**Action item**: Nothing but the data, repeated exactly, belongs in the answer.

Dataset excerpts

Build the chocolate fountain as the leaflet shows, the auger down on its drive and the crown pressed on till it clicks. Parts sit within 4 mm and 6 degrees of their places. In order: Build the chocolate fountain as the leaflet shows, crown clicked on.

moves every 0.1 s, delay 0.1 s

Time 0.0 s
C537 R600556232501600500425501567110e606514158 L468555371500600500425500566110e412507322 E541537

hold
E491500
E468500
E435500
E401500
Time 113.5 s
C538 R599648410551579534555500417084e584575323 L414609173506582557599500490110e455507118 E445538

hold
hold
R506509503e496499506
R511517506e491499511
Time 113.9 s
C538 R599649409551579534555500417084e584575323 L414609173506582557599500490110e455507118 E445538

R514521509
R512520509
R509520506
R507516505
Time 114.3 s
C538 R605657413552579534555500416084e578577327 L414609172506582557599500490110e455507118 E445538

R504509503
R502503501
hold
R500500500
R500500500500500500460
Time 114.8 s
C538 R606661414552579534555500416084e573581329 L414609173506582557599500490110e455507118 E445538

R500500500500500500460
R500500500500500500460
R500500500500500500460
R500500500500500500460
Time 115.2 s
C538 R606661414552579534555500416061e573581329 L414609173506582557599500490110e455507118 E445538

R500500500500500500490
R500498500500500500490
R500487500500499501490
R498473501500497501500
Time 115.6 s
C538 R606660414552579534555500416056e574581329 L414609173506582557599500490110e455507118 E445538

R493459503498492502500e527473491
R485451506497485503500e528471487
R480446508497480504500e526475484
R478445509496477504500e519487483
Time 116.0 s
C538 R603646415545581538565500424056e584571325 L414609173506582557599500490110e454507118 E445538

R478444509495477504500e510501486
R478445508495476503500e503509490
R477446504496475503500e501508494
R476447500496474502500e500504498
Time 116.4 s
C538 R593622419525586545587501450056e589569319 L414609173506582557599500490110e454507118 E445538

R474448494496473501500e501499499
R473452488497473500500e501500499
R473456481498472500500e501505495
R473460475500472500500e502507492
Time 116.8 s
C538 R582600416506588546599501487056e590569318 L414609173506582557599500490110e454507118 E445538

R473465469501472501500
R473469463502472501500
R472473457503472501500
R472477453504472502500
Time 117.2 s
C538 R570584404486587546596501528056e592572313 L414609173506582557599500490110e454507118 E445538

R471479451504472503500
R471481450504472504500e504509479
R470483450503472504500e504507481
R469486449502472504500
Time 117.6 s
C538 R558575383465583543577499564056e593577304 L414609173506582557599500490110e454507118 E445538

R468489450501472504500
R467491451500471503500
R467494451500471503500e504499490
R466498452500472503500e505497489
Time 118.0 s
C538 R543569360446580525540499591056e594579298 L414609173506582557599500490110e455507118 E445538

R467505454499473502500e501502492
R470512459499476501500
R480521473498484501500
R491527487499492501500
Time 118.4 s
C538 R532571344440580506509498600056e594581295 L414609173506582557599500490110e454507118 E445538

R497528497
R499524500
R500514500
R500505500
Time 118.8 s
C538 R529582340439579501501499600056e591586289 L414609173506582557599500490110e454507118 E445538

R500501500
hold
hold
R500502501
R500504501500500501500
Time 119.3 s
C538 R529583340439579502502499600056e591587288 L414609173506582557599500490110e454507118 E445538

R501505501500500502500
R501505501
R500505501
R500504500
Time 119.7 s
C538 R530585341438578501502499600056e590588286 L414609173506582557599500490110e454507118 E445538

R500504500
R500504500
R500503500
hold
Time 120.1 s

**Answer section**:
Build the chocolate fountain as the leaflet shows, the auger down on its drive and the crown pressed on till it clicks. Parts sit within 4 mm and 6 degrees of their places. In order: Build the chocolate fountain as the leaflet shows, crown clicked on.

moves every 0.1 s, delay 0.1 s

Time 0.0 s
C537 R600556232501600500425501567110e606514158 L468555371500600500425500566110e412507322 E541537

hold
E491500
E468500
E435500
E401500
Time 113.5 s
C538 R599648410551579534555500417084e584575323 L414609173506582557599500490110e455507118 E445538

hold
hold
R506509503e496499506
R511517506e491499511
Time 113.9 s
C538 R599649409551579534555500417084e584575323 L414609173506582557599500490110e455507118 E445538

R514521509
R512520509
R509520506
R507516505
Time 114.3 s
C538 R605657413552579534555500416084e578577327 L414609172506582557599500490110e455507118 E445538

R504509503
R502503501
hold
R500500500
R500500500500500500460
Time 114.8 s
C538 R606661414552579534555500416084e573581329 L414609173506582557599500490110e455507118 E445538

R500500500500500500460
R500500500500500500460
R500500500500500500460
R500500500500500500460
Time 115.2 s
C538 R606661414552579534555500416061e573581329 L414609173506582557599500490110e455507118 E445538

R500500500500500500490
R500498500500500500490
R500487500500499501490
R498473501500497501500
Time 115.6 s
C538 R606660414552579534555500416056e574581329 L414609173506582557599500490110e455507118 E445538

R493459503498492502500e527473491
R485451506497485503500e528471487
R480446508497480504500e526475484
R478445509496477504500e519487483
Time 116.0 s
C538 R603646415545581538565500424056e584571325 L414609173506582557599500490110e454507118 E445538

R478444509495477504500e510501486
R478445508495476503500e503509490
R477446504496475503500e501508494
R476447500496474502500e500504498
Time 116.4 s
C538 R593622419525586545587501450056e589569319 L414609173506582557599500490110e454507118 E445538

R474448494496473501500e501499499
R473452488497473500500e501500499
R473456481498472500500e501505495
R473460475500472500500e502507492
Time 116.8 s
C538 R582600416506588546599501487056e590569318 L414609173506582557599500490110e454507118 E445538

R473465469501472501500
R473469463502472501500
R472473457503472501500
R472477453504472502500
Time 117.2 s
C538 R570584404486587546596501528056e592572313 L414609173506582557599500490110e454507118 E445538

R471479451504472503500
R471481450504472504500e504509479
R470483450503472504500e504507481
R469486449502472504500
Time 117.6 s
C538 R558575383465583543577499564056e593577304 L414609173506582557599500490110e454507118 E445538

R468489450501472504500
R467491451500471503500
R467494451500471503500e504499490
R466498452500472503500e505497489
Time 118.0 s
C538 R543569360446580525540499591056e594579298 L414609173506582557599500490110e455507118 E445538

R467505454499473502500e501502492
R470512459499476501500
R480521473498484501500
R491527487499492501500
Time 118.4 s
C538 R532571344440580506509498600056e594581295 L414609173506582557599500490110e454507118 E445538

R497528497
R499524500
R500514500
R500505500
Time 118.8 s
C538 R529582340439579501501499600056e591586289 L414609173506582557599500490110e454507118 E445538

R500501500
hold
hold
R500502501
R500504501500500501500
Time 119.3 s
C538 R529583340439579502502499600056e591587288 L414609173506582557599500490110e454507118 E445538

R501505501500500502500
R501505501
R500505501
R500504500
Time 119.7 s
C538 R530585341438578501502499600056e590588286 L414609173506582557599500490110e454507118 E445538

R500504500
R500504500
R500503500
hold
Time 120.1 s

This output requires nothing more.